This doesn't completely answer the question, just a very special case.

Let $S_+^n$ be the (closed) upper hemisphere of $S^n$ and $S_-^n$ the lower hemisphere. Suppose our map $f:S^n\to\mathbb R^n$ besides being continuous, also has the properties

• $f(S^n_+) = f(S^n_-) = B^n$,
• the restriction $f_-:S^n_-\to B^n$ is a homeomorphism.

(Here $f_-:S_-^n\to B^n$ is defined by $f_-(x)=f(x)$. Define $f_+:S_+^n\to B^n$ analogously.)

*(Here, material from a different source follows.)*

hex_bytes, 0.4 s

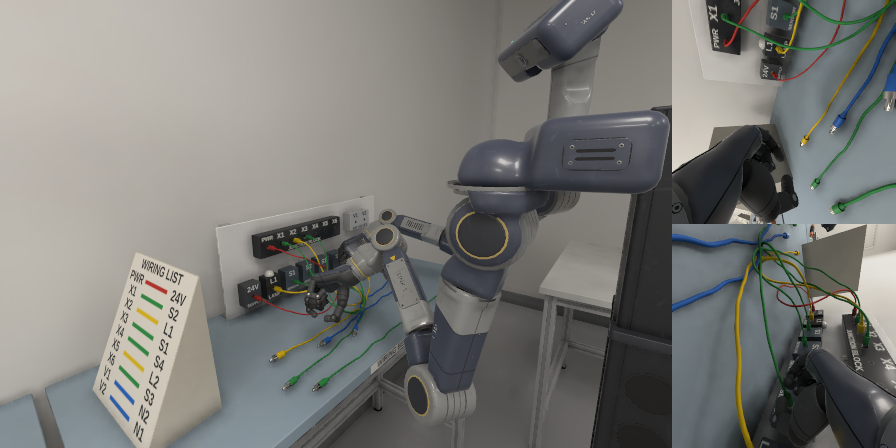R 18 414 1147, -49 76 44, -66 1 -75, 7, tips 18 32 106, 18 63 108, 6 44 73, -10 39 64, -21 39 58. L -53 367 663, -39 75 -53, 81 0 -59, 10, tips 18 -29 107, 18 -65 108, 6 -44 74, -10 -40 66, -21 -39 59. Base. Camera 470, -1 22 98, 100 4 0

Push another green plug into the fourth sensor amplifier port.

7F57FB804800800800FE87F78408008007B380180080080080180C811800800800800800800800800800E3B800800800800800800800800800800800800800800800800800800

Next, define the antipodal map $\phi:S^n_-\to S^n_+$ by $\phi(x)=-x$. This gives us a well-defined continuous map $f_+\circ\phi\circ f_-^{-1}:B^n\to B^n$, which has a fixed point by Brouwer's theorem. More specifically, this means that there exists an $x\in B^n$ such that $$f(\phi(f_-^{-1}(x)))=x=f(f_-^{-1}(x)).$$ Writing $y = f_-^{-1}(x)$, this means precisely that $f(-y)=f(y)$, proving Borsuk-Ulam in this special case.

If anyone sees a way to generalize this, I'd be interested to know.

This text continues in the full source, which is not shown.